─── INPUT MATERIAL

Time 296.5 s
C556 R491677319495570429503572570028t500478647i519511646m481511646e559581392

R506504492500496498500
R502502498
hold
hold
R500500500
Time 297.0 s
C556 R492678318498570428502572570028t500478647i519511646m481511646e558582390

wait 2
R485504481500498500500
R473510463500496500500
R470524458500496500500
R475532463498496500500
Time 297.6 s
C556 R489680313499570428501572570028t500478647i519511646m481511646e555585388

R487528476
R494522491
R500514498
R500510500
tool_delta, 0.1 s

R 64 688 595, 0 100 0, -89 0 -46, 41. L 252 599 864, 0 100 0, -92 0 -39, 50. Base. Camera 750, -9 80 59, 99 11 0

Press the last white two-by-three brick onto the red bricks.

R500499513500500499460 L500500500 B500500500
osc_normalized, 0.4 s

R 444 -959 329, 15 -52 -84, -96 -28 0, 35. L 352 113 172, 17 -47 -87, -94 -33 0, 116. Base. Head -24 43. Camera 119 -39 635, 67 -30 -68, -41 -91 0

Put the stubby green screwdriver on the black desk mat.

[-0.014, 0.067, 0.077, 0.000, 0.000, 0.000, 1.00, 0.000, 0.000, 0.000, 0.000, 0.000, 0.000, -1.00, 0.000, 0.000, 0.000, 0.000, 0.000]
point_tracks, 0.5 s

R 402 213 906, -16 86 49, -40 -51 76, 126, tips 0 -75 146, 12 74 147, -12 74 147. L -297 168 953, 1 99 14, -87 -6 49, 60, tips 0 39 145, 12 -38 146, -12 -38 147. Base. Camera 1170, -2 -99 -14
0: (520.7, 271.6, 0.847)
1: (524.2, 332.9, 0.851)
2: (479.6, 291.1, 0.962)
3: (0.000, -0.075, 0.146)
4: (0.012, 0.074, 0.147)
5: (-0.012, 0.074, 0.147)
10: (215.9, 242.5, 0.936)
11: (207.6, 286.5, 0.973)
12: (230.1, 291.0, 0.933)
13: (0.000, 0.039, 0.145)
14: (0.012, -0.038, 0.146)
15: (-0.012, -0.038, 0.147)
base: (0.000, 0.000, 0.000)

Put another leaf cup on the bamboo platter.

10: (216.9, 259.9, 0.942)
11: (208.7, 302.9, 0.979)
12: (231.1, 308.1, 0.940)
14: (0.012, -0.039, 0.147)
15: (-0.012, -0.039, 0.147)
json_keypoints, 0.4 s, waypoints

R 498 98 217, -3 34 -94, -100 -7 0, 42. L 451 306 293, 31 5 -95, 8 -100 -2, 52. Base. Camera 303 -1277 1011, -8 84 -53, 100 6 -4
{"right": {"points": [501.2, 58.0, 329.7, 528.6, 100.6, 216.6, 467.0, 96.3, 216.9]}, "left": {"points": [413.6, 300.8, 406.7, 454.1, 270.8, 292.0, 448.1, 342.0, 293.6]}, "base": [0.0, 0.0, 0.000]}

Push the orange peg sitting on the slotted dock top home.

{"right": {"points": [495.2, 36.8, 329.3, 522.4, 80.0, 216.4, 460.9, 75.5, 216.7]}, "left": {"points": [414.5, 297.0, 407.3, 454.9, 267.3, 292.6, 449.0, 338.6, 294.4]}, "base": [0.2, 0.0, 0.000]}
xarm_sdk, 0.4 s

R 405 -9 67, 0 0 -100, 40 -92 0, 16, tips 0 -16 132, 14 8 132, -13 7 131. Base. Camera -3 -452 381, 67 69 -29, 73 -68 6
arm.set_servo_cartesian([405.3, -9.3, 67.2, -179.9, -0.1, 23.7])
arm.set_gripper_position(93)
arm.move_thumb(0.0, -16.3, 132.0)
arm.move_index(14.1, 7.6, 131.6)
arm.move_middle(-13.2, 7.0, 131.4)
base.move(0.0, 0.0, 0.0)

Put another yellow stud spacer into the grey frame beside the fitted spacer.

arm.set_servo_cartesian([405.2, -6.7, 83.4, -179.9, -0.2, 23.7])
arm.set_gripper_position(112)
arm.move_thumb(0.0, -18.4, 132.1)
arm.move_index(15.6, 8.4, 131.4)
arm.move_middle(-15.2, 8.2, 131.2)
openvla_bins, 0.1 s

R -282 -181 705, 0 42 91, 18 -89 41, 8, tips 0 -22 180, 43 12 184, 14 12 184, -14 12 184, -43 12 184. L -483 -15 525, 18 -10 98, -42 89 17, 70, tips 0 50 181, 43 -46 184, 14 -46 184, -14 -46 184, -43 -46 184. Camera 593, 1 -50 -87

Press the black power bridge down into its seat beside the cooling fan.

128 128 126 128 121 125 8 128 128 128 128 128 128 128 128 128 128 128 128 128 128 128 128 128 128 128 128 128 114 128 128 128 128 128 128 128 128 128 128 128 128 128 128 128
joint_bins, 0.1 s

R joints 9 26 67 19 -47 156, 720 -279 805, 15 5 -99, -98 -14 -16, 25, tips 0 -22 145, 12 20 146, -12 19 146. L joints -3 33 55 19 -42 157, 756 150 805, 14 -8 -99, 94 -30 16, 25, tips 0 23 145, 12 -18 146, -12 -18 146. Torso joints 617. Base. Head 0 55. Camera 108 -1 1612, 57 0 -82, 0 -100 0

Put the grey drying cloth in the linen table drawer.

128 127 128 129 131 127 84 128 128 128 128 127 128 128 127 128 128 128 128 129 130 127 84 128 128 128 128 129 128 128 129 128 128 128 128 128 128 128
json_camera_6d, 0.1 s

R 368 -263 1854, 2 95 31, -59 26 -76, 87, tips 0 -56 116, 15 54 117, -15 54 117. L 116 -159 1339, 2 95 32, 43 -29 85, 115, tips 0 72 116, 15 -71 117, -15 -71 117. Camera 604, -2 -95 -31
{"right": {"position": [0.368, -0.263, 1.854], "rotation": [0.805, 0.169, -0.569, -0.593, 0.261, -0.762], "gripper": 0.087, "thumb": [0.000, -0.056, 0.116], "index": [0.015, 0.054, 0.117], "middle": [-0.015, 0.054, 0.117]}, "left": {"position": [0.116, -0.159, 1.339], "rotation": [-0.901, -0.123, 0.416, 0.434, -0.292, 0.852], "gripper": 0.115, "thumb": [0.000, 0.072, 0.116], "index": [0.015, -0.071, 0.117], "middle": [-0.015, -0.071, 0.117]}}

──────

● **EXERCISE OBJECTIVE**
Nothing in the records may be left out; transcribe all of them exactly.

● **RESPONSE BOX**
Time 296.5 s
C556 R491677319495570429503572570028t500478647i519511646m481511646e559581392

R506504492500496498500
R502502498
hold
hold
R500500500
Time 297.0 s
C556 R492678318498570428502572570028t500478647i519511646m481511646e558582390

wait 2
R485504481500498500500
R473510463500496500500
R470524458500496500500
R475532463498496500500
Time 297.6 s
C556 R489680313499570428501572570028t500478647i519511646m481511646e555585388

R487528476
R494522491
R500514498
R500510500
tool_delta, 0.1 s

R 64 688 595, 0 100 0, -89 0 -46, 41. L 252 599 864, 0 100 0, -92 0 -39, 50. Base. Camera 750, -9 80 59, 99 11 0

Press the last white two-by-three brick onto the red bricks.

R500499513500500499460 L500500500 B500500500
osc_normalized, 0.4 s

R 444 -959 329, 15 -52 -84, -96 -28 0, 35. L 352 113 172, 17 -47 -87, -94 -33 0, 116. Base. Head -24 43. Camera 119 -39 635, 67 -30 -68, -41 -91 0

Put the stubby green screwdriver on the black desk mat.

[-0.014, 0.067, 0.077, 0.000, 0.000, 0.000, 1.00, 0.000, 0.000, 0.000, 0.000, 0.000, 0.000, -1.00, 0.000, 0.000, 0.000, 0.000, 0.000]
point_tracks, 0.5 s

R 402 213 906, -16 86 49, -40 -51 76, 126, tips 0 -75 146, 12 74 147, -12 74 147. L -297 168 953, 1 99 14, -87 -6 49, 60, tips 0 39 145, 12 -38 146, -12 -38 147. Base. Camera 1170, -2 -99 -14
0: (520.7, 271.6, 0.847)
1: (524.2, 332.9, 0.851)
2: (479.6, 291.1, 0.962)
3: (0.000, -0.075, 0.146)
4: (0.012, 0.074, 0.147)
5: (-0.012, 0.074, 0.147)
10: (215.9, 242.5, 0.936)
11: (207.6, 286.5, 0.973)
12: (230.1, 291.0, 0.933)
13: (0.000, 0.039, 0.145)
14: (0.012, -0.038, 0.146)
15: (-0.012, -0.038, 0.147)
base: (0.000, 0.000, 0.000)

Put another leaf cup on the bamboo platter.

10: (216.9, 259.9, 0.942)
11: (208.7, 302.9, 0.979)
12: (231.1, 308.1, 0.940)
14: (0.012, -0.039, 0.147)
15: (-0.012, -0.039, 0.147)
json_keypoints, 0.4 s, waypoints

R 498 98 217, -3 34 -94, -100 -7 0, 42. L 451 306 293, 31 5 -95, 8 -100 -2, 52. Base. Camera 303 -1277 1011, -8 84 -53, 100 6 -4
{"right": {"points": [501.2, 58.0, 329.7, 528.6, 100.6, 216.6, 467.0, 96.3, 216.9]}, "left": {"points": [413.6, 300.8, 406.7, 454.1, 270.8, 292.0, 448.1, 342.0, 293.6]}, "base": [0.0, 0.0, 0.000]}

Push the orange peg sitting on the slotted dock top home.

{"right": {"points": [495.2, 36.8, 329.3, 522.4, 80.0, 216.4, 460.9, 75.5, 216.7]}, "left": {"points": [414.5, 297.0, 407.3, 454.9, 267.3, 292.6, 449.0, 338.6, 294.4]}, "base": [0.2, 0.0, 0.000]}
xarm_sdk, 0.4 s

R 405 -9 67, 0 0 -100, 40 -92 0, 16, tips 0 -16 132, 14 8 132, -13 7 131. Base. Camera -3 -452 381, 67 69 -29, 73 -68 6
arm.set_servo_cartesian([405.3, -9.3, 67.2, -179.9, -0.1, 23.7])
arm.set_gripper_position(93)
arm.move_thumb(0.0, -16.3, 132.0)
arm.move_index(14.1, 7.6, 131.6)
arm.move_middle(-13.2, 7.0, 131.4)
base.move(0.0, 0.0, 0.0)

Put another yellow stud spacer into the grey frame beside the fitted spacer.

arm.set_servo_cartesian([405.2, -6.7, 83.4, -179.9, -0.2, 23.7])
arm.set_gripper_position(112)
arm.move_thumb(0.0, -18.4, 132.1)
arm.move_index(15.6, 8.4, 131.4)
arm.move_middle(-15.2, 8.2, 131.2)
openvla_bins, 0.1 s

R -282 -181 705, 0 42 91, 18 -89 41, 8, tips 0 -22 180, 43 12 184, 14 12 184, -14 12 184, -43 12 184. L -483 -15 525, 18 -10 98, -42 89 17, 70, tips 0 50 181, 43 -46 184, 14 -46 184, -14 -46 184, -43 -46 184. Camera 593, 1 -50 -87

Press the black power bridge down into its seat beside the cooling fan.

128 128 126 128 121 125 8 128 128 128 128 128 128 128 128 128 128 128 128 128 128 128 128 128 128 128 128 128 114 128 128 128 128 128 128 128 128 128 128 128 128 128 128 128
joint_bins, 0.1 s

R joints 9 26 67 19 -47 156, 720 -279 805, 15 5 -99, -98 -14 -16, 25, tips 0 -22 145, 12 20 146, -12 19 146. L joints -3 33 55 19 -42 157, 756 150 805, 14 -8 -99, 94 -30 16, 25, tips 0 23 145, 12 -18 146, -12 -18 146. Torso joints 617. Base. Head 0 55. Camera 108 -1 1612, 57 0 -82, 0 -100 0

Put the grey drying cloth in the linen table drawer.

128 127 128 129 131 127 84 128 128 128 128 127 128 128 127 128 128 128 128 129 130 127 84 128 128 128 128 129 128 128 129 128 128 128 128 128 128 128
json_camera_6d, 0.1 s

R 368 -263 1854, 2 95 31, -59 26 -76, 87, tips 0 -56 116, 15 54 117, -15 54 117. L 116 -159 1339, 2 95 32, 43 -29 85, 115, tips 0 72 116, 15 -71 117, -15 -71 117. Camera 604, -2 -95 -31
{"right": {"position": [0.368, -0.263, 1.854], "rotation": [0.805, 0.169, -0.569, -0.593, 0.261, -0.762], "gripper": 0.087, "thumb": [0.000, -0.056, 0.116], "index": [0.015, 0.054, 0.117], "middle": [-0.015, 0.054, 0.117]}, "left": {"position": [0.116, -0.159, 1.339], "rotation": [-0.901, -0.123, 0.416, 0.434, -0.292, 0.852], "gripper": 0.115, "thumb": [0.000, 0.072, 0.116], "index": [0.015, -0.071, 0.117], "middle": [-0.015, -0.071, 0.117]}}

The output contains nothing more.